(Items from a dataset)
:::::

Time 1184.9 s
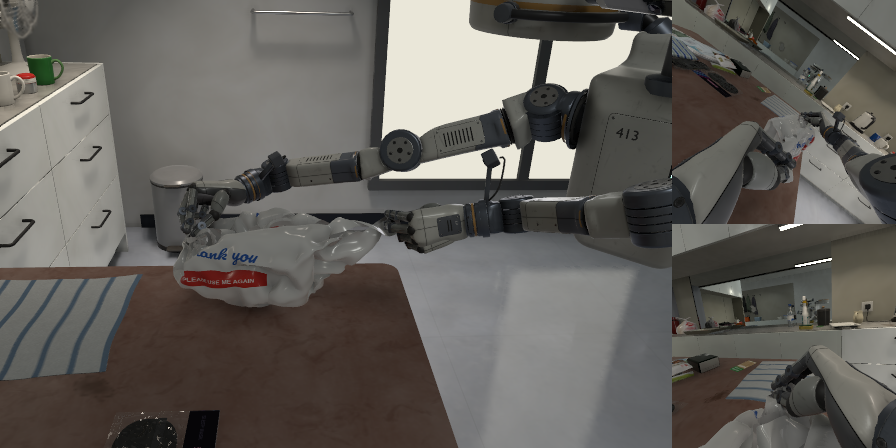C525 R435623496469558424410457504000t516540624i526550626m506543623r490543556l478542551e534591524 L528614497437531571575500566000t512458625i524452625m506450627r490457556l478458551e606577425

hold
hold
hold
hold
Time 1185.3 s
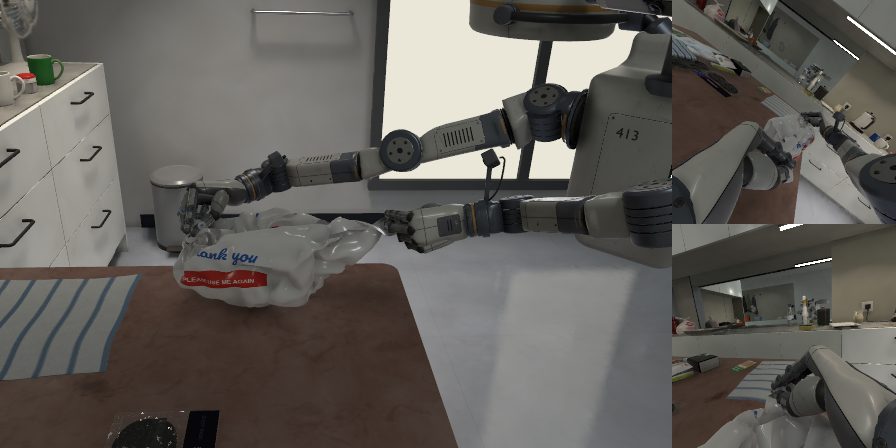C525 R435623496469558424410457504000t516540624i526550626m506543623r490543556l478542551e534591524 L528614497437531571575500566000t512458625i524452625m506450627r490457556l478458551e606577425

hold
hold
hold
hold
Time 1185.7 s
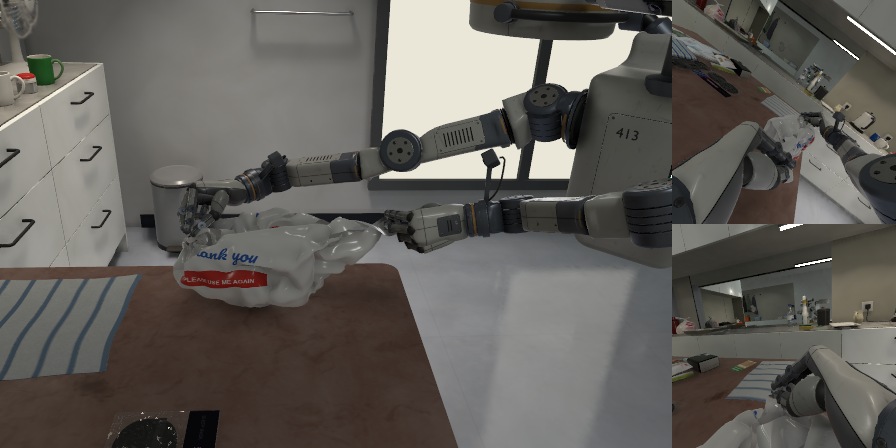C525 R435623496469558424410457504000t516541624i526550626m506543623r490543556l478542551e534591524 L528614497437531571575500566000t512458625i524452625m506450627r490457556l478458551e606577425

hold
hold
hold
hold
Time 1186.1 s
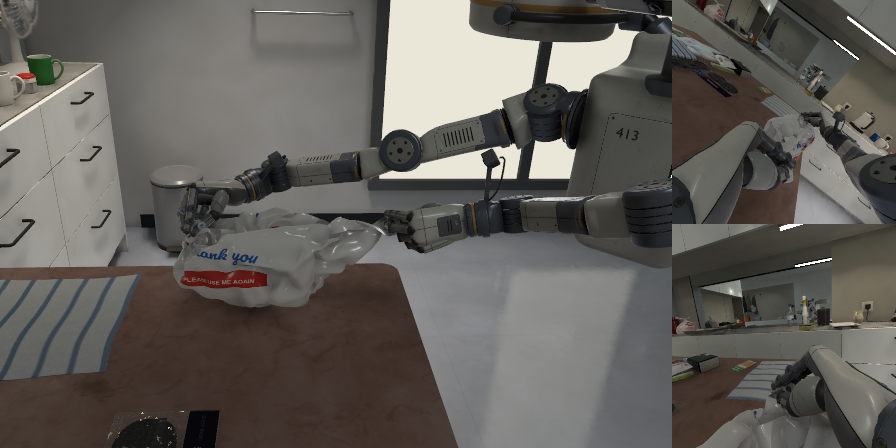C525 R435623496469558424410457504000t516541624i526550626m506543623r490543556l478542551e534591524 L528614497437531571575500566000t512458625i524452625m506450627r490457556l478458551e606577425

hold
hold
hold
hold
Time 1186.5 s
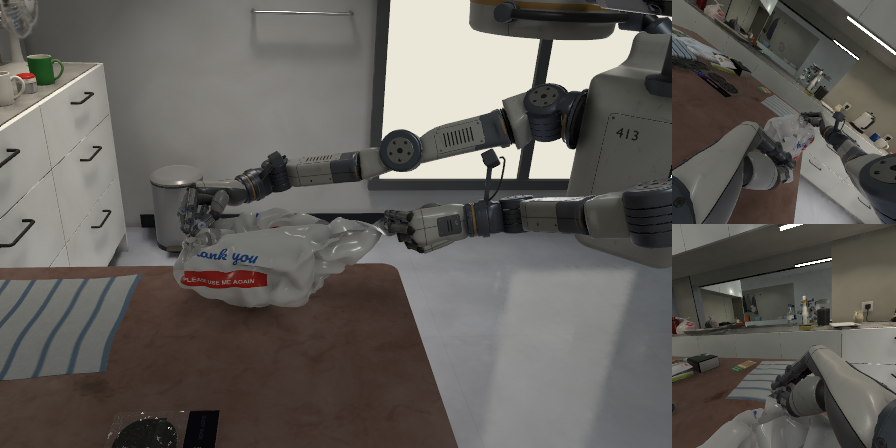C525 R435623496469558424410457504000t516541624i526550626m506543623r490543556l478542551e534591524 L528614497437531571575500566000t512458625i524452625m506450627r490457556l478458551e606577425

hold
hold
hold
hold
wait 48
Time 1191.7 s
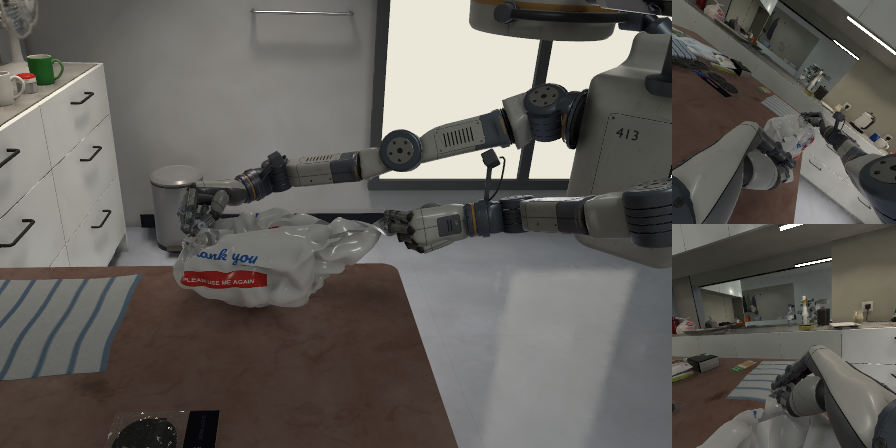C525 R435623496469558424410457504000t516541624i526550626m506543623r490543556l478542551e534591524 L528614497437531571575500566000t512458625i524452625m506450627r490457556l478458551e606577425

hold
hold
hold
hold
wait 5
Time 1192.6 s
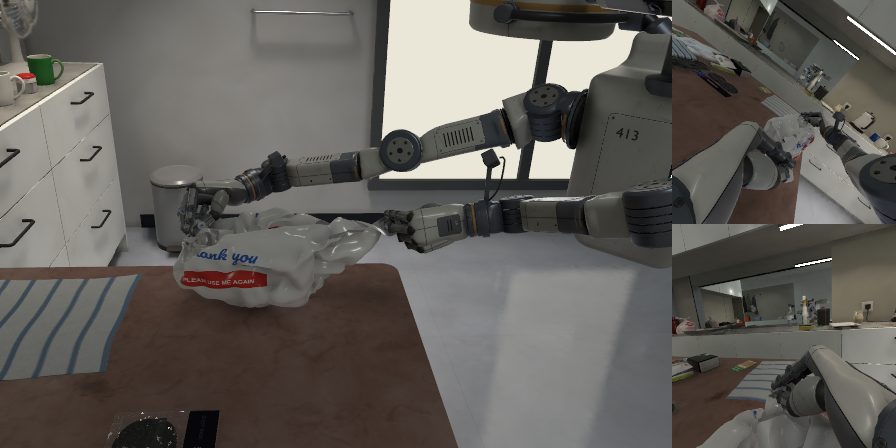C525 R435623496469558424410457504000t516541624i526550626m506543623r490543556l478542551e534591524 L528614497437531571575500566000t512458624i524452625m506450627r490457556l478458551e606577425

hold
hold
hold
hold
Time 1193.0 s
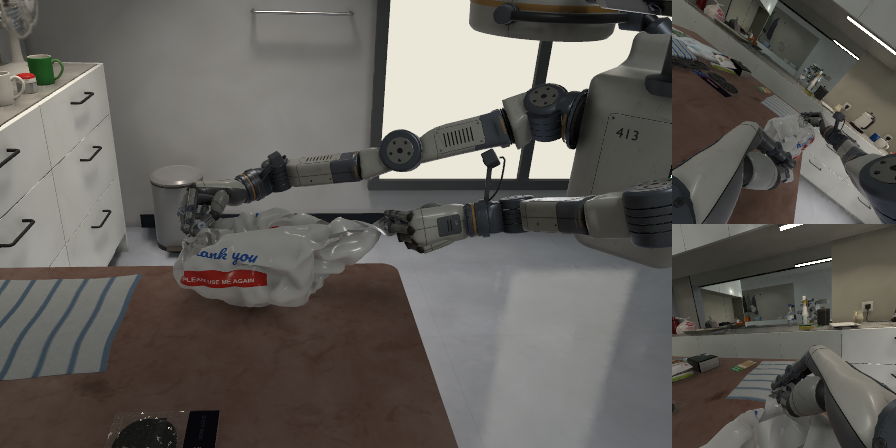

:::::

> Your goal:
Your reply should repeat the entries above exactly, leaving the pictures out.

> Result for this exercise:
Time 1184.9 s
C525 R435623496469558424410457504000t516540624i526550626m506543623r490543556l478542551e534591524 L528614497437531571575500566000t512458625i524452625m506450627r490457556l478458551e606577425

hold
hold
hold
hold
Time 1185.3 s
C525 R435623496469558424410457504000t516540624i526550626m506543623r490543556l478542551e534591524 L528614497437531571575500566000t512458625i524452625m506450627r490457556l478458551e606577425

hold
hold
hold
hold
Time 1185.7 s
C525 R435623496469558424410457504000t516541624i526550626m506543623r490543556l478542551e534591524 L528614497437531571575500566000t512458625i524452625m506450627r490457556l478458551e606577425

hold
hold
hold
hold
Time 1186.1 s
C525 R435623496469558424410457504000t516541624i526550626m506543623r490543556l478542551e534591524 L528614497437531571575500566000t512458625i524452625m506450627r490457556l478458551e606577425

hold
hold
hold
hold
Time 1186.5 s
C525 R435623496469558424410457504000t516541624i526550626m506543623r490543556l478542551e534591524 L528614497437531571575500566000t512458625i524452625m506450627r490457556l478458551e606577425

hold
hold
hold
hold
wait 48
Time 1191.7 s
C525 R435623496469558424410457504000t516541624i526550626m506543623r490543556l478542551e534591524 L528614497437531571575500566000t512458625i524452625m506450627r490457556l478458551e606577425

hold
hold
hold
hold
wait 5
Time 1192.6 s
C525 R435623496469558424410457504000t516541624i526550626m506543623r490543556l478542551e534591524 L528614497437531571575500566000t512458624i524452625m506450627r490457556l478458551e606577425

hold
hold
hold
hold
Time 1193.0 s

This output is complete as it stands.